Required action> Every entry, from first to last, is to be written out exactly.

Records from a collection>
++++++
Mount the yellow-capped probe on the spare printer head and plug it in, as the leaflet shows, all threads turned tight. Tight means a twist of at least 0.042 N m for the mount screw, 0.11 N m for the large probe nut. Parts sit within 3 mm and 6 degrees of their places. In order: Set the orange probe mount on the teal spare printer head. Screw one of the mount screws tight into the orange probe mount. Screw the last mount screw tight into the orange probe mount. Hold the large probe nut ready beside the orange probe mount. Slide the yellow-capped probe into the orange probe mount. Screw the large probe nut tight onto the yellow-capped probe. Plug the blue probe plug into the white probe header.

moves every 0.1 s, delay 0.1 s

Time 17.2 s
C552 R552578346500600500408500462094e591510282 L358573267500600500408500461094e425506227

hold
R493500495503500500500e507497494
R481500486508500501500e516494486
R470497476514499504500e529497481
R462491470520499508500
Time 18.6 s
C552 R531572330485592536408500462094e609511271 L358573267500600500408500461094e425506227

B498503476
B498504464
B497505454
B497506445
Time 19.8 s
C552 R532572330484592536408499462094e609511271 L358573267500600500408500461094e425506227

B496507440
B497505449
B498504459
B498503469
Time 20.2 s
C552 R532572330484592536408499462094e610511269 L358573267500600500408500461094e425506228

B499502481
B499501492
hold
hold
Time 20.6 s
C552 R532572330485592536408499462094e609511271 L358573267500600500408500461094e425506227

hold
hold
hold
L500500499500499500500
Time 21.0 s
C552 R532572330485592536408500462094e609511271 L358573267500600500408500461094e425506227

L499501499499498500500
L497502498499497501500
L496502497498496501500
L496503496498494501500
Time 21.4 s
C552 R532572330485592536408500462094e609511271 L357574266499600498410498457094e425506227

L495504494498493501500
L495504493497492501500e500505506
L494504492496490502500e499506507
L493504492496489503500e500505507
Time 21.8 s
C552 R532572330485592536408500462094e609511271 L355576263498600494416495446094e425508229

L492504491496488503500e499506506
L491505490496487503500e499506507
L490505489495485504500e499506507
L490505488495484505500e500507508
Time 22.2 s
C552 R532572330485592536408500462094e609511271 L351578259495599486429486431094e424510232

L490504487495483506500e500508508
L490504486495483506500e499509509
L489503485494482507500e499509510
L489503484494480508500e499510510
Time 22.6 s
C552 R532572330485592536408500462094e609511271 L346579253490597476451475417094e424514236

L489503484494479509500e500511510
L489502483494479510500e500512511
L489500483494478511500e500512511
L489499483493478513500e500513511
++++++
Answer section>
Mount the yellow-capped probe on the spare printer head and plug it in, as the leaflet shows, all threads turned tight. Tight means a twist of at least 0.042 N m for the mount screw, 0.11 N m for the large probe nut. Parts sit within 3 mm and 6 degrees of their places. In order: Set the orange probe mount on the teal spare printer head. Screw one of the mount screws tight into the orange probe mount. Screw the last mount screw tight into the orange probe mount. Hold the large probe nut ready beside the orange probe mount. Slide the yellow-capped probe into the orange probe mount. Screw the large probe nut tight onto the yellow-capped probe. Plug the blue probe plug into the white probe header.

moves every 0.1 s, delay 0.1 s

Time 17.2 s
C552 R552578346500600500408500462094e591510282 L358573267500600500408500461094e425506227

hold
R493500495503500500500e507497494
R481500486508500501500e516494486
R470497476514499504500e529497481
R462491470520499508500
Time 18.6 s
C552 R531572330485592536408500462094e609511271 L358573267500600500408500461094e425506227

B498503476
B498504464
B497505454
B497506445
Time 19.8 s
C552 R532572330484592536408499462094e609511271 L358573267500600500408500461094e425506227

B496507440
B497505449
B498504459
B498503469
Time 20.2 s
C552 R532572330484592536408499462094e610511269 L358573267500600500408500461094e425506228

B499502481
B499501492
hold
hold
Time 20.6 s
C552 R532572330485592536408499462094e609511271 L358573267500600500408500461094e425506227

hold
hold
hold
L500500499500499500500
Time 21.0 s
C552 R532572330485592536408500462094e609511271 L358573267500600500408500461094e425506227

L499501499499498500500
L497502498499497501500
L496502497498496501500
L496503496498494501500
Time 21.4 s
C552 R532572330485592536408500462094e609511271 L357574266499600498410498457094e425506227

L495504494498493501500
L495504493497492501500e500505506
L494504492496490502500e499506507
L493504492496489503500e500505507
Time 21.8 s
C552 R532572330485592536408500462094e609511271 L355576263498600494416495446094e425508229

L492504491496488503500e499506506
L491505490496487503500e499506507
L490505489495485504500e499506507
L490505488495484505500e500507508
Time 22.2 s
C552 R532572330485592536408500462094e609511271 L351578259495599486429486431094e424510232

L490504487495483506500e500508508
L490504486495483506500e499509509
L489503485494482507500e499509510
L489503484494480508500e499510510
Time 22.6 s
C552 R532572330485592536408500462094e609511271 L346579253490597476451475417094e424514236

L489503484494479509500e500511510
L489502483494479510500e500512511
L489500483494478511500e500512511
L489499483493478513500e500513511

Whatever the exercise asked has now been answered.